[CRIU] [Qemu-devel] [PATCH 00/10] RFC: userfault

Thu Jul 3 07:08:53 PDT 2014

Hi Christopher,

On Thu, Jul 03, 2014 at 09:45:07AM -0400, Christopher Covington wrote:
> CRIU uses the soft dirty bit in /proc/pid/clear_refs and /proc/pid/pagemap to
> implement its pre-copy memory migration.
> 
> http://git.kernel.org/cgit/linux/kernel/git/torvalds/linux.git/tree/Documentation/vm/soft-dirty.txt
> 
> Would it make sense to use a similar interaction model of peeking and poking
> at /proc/pid/ files for post-copy memory migration facilities?

We plan to use the pagemap information to optimize precopy live
migration, but that's orthogonal with postcopy live migration.

We already combine precopy and postcopy live migration.

In addition to the dirty bit tracking with softdirty clear_refs
feature, the pagemap bits can also tell for example which pages are
missing in the source node, instead of the current memcmp(0) that
avoids to transfer zero pages. With pagemap we can skip a superfluous
zero page fault (David suggested this).

Postcopy live migration poses a different problem. And without
postcopy there's no way to migrate 100GByte guests with heavy load
inside them, in fact even the first "optimistic" precopy pass should
only migrate those pages that already got the dirty bit set by the
time we attempt to send them.

With postcopy we can also guarantee that the maximum amount of data
transferred during precopy+postcopy is twice the size of the guest. So
you know exactly the maximum time live migration will take depending
on your network bandwidth and it cannot fail no matter the load or the
size of the guest. Slowing down the guest with autoconverge isn't
needed anymore.

The userfault only happens in the destination node. The problem we
face is that we must start the guest in the destination node despite
significant amount of its memory is still in the source node.

With postcopy migration the pages aren't dirty nor present in the
destination node, they're just holes, and in fact we already exactly
know which are missing without having to check pagemap.

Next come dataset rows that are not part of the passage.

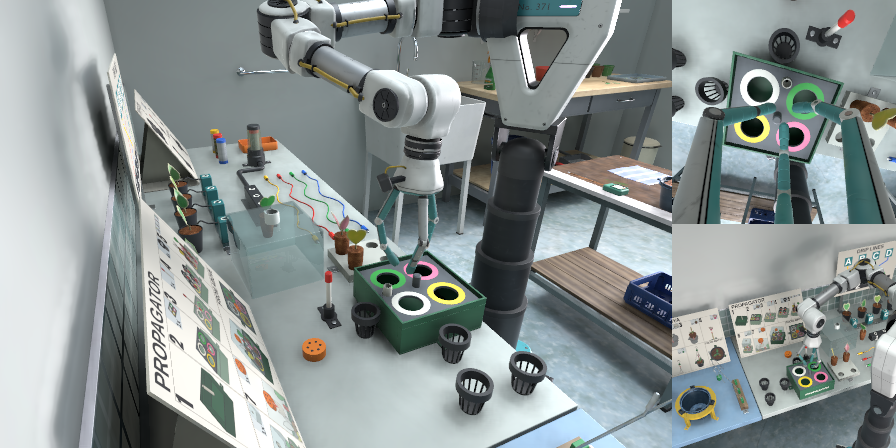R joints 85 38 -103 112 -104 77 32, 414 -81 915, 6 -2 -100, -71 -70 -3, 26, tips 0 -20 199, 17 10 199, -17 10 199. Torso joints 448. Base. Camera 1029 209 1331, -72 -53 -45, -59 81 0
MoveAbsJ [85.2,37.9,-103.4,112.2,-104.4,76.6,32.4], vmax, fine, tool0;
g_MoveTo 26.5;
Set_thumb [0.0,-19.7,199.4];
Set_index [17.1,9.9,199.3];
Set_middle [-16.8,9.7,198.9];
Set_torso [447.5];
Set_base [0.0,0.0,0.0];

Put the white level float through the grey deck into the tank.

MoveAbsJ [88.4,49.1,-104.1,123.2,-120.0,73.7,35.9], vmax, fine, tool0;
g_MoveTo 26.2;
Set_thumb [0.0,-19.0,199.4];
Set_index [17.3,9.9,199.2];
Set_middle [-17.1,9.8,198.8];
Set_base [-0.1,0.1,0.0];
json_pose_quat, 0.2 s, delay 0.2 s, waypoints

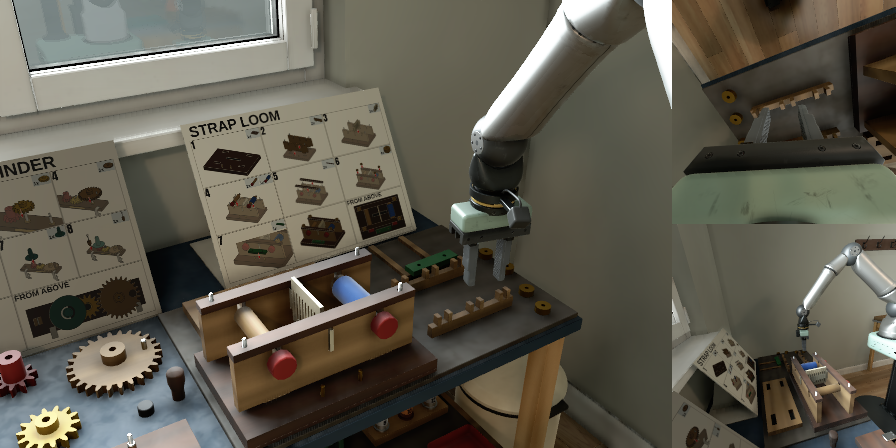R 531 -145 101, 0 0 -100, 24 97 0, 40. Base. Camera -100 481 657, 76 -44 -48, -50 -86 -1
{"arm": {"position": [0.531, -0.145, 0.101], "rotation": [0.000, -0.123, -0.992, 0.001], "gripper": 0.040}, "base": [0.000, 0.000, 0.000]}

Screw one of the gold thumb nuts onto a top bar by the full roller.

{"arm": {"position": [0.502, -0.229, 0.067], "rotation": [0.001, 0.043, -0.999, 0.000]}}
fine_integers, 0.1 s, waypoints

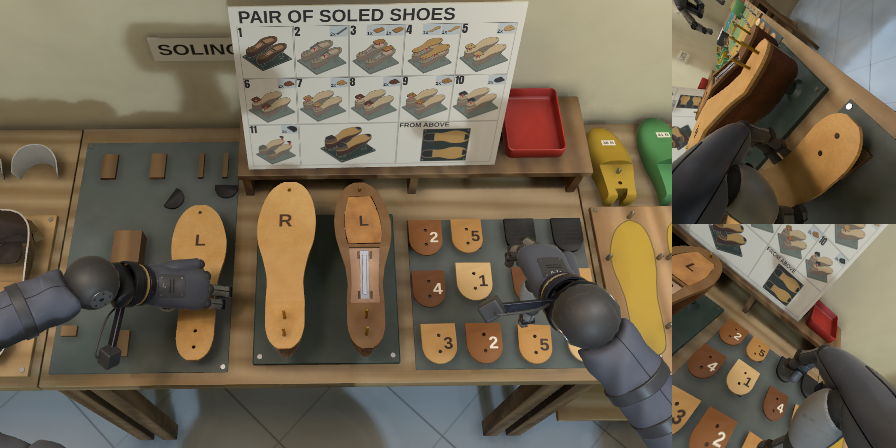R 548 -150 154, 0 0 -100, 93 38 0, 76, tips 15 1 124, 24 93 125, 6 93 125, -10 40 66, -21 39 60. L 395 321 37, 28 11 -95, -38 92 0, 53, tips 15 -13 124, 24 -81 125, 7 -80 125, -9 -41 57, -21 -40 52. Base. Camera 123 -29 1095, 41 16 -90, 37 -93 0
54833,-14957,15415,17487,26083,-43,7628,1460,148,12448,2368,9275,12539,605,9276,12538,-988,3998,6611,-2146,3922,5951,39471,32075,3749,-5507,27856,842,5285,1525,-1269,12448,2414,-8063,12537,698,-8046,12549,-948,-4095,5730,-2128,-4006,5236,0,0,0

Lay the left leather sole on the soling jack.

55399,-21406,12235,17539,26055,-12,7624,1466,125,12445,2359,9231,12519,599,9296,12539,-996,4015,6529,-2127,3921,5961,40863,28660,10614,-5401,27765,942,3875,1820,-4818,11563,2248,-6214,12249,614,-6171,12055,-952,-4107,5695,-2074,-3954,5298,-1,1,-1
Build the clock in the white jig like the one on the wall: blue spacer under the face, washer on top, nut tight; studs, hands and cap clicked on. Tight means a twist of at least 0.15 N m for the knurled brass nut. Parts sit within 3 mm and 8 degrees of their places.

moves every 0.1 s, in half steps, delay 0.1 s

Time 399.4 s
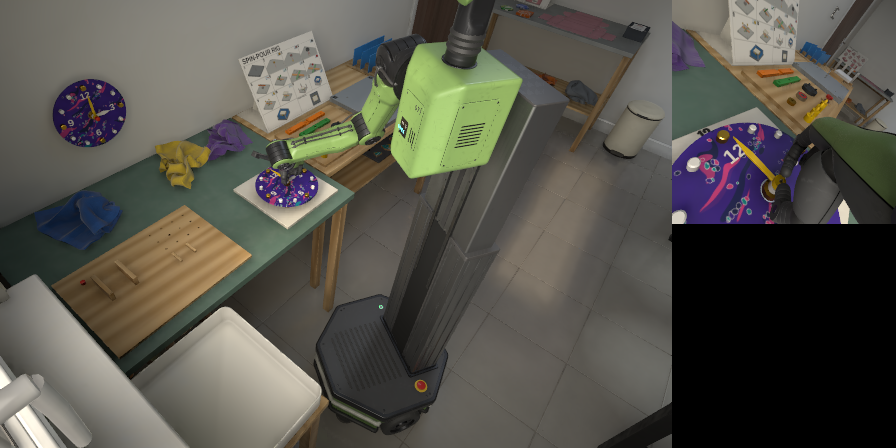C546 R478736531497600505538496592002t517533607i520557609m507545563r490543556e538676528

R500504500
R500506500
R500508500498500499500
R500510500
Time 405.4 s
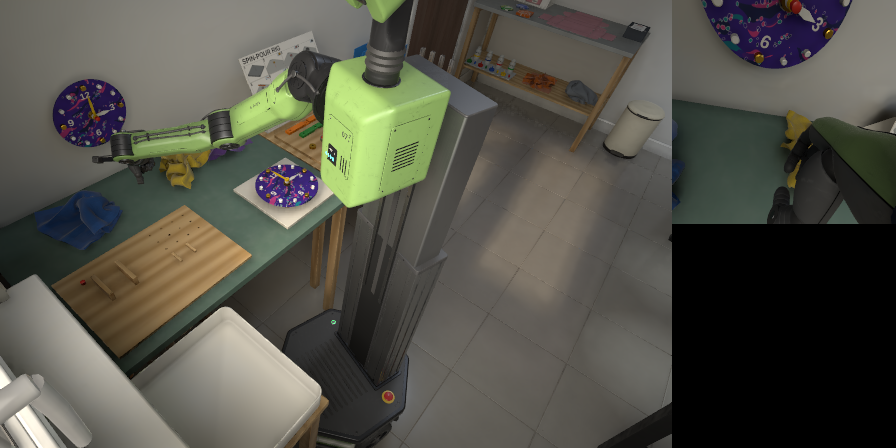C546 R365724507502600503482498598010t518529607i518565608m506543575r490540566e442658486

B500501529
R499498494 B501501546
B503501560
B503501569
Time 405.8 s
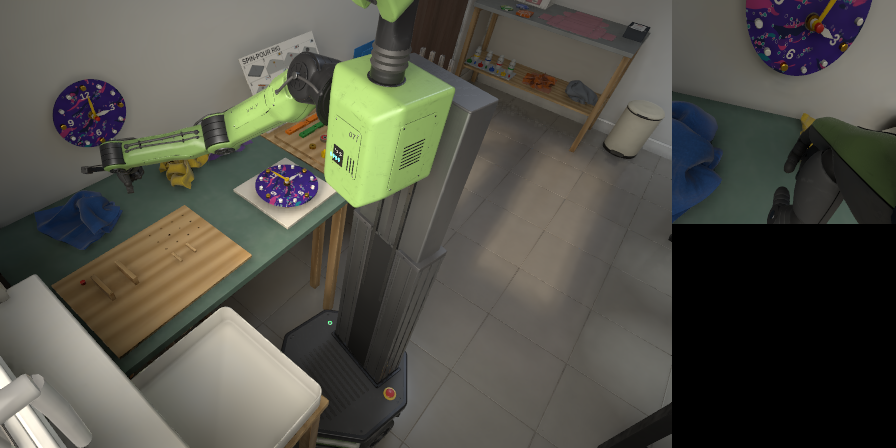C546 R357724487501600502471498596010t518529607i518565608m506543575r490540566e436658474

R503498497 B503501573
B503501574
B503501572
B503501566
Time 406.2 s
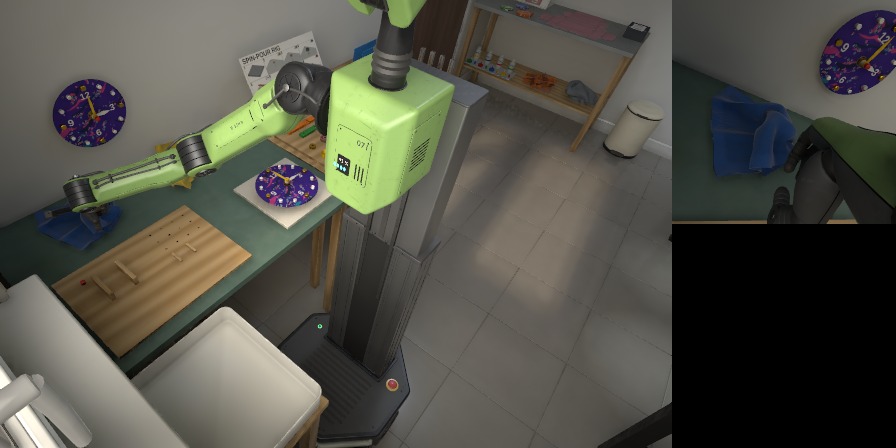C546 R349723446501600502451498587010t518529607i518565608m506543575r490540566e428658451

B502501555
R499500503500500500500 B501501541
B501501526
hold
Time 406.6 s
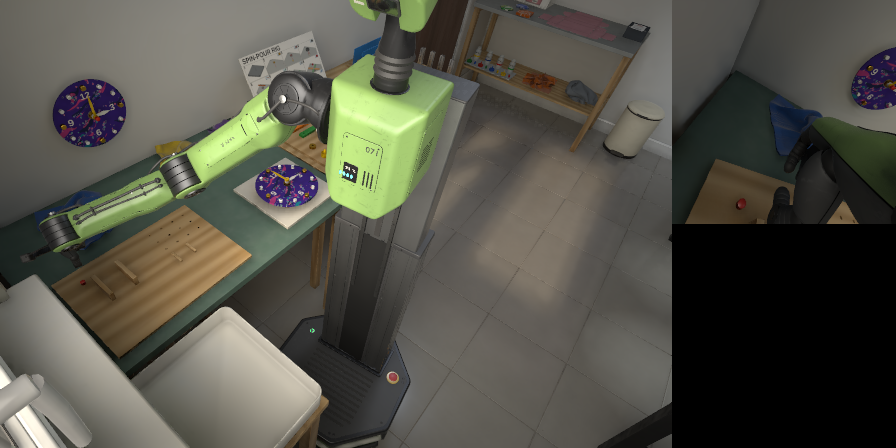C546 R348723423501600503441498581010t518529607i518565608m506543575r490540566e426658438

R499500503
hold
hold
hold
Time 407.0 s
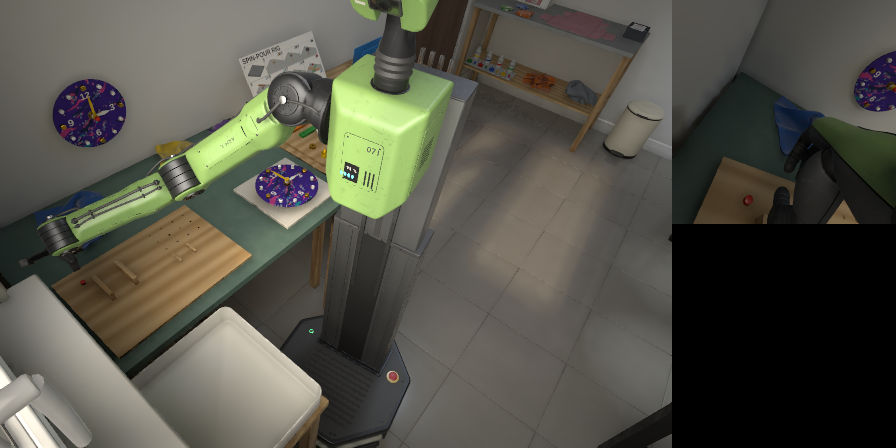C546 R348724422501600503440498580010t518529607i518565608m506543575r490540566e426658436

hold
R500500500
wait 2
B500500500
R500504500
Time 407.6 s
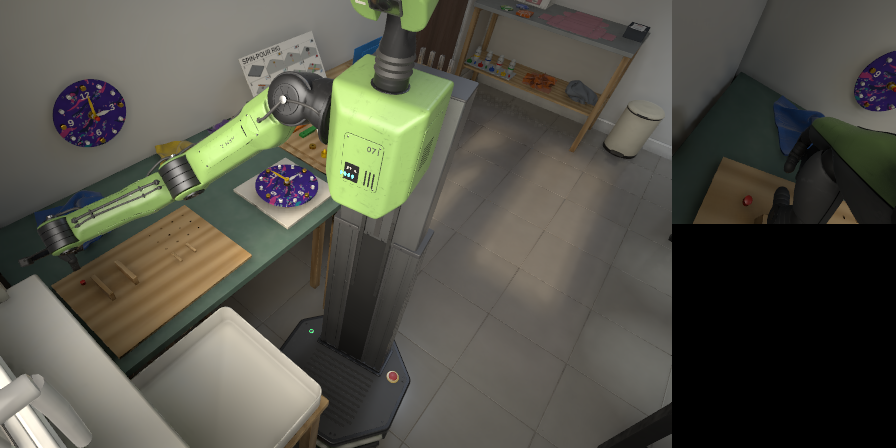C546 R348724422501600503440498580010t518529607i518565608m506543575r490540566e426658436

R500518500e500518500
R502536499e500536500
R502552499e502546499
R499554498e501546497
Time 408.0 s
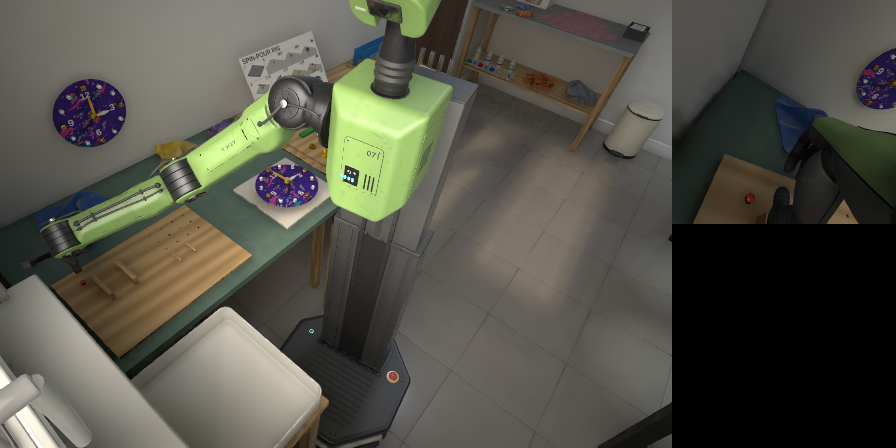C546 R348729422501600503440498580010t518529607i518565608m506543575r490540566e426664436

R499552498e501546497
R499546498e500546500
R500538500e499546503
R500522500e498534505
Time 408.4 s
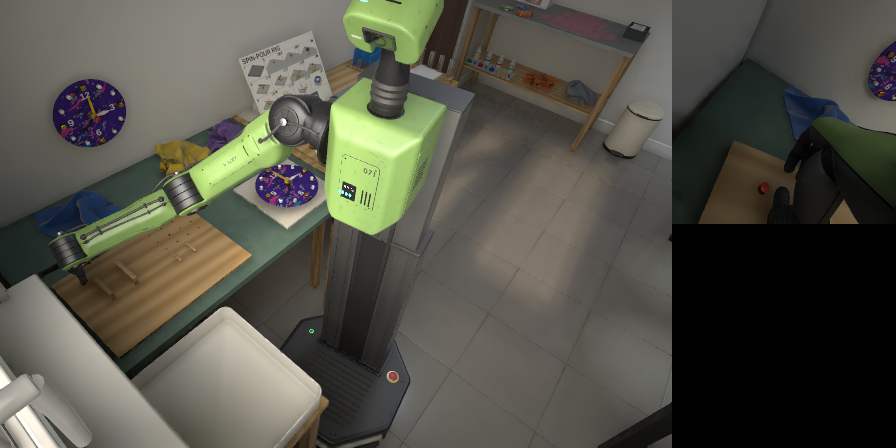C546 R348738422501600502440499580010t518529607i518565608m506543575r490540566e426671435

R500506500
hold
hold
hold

It's up to the guest OS which pages it decides to touch, we cannot
know. We already know where are holes, we don't know if the guest will
touch the holes during its runtime while the memory is still
externalized.

If the guest touches any hole we need to stop the guest somehow and we
must be let know immediately so we transfer the page, fill the hole,
and let it continue ASAP.

pagemap/clear_refs can't stop the guest and let us know immediately
about the fact the guest touched a hole.

It's not just about the guest shadow mmu accesses, it could also be
O_DIRECT from qemu that triggers the fault and in that case GUP stops,
we fill the hole and then GUP and O_DIRECT succeeds without even
noticing it has been stopped by an userfault.

Thanks,
Andrea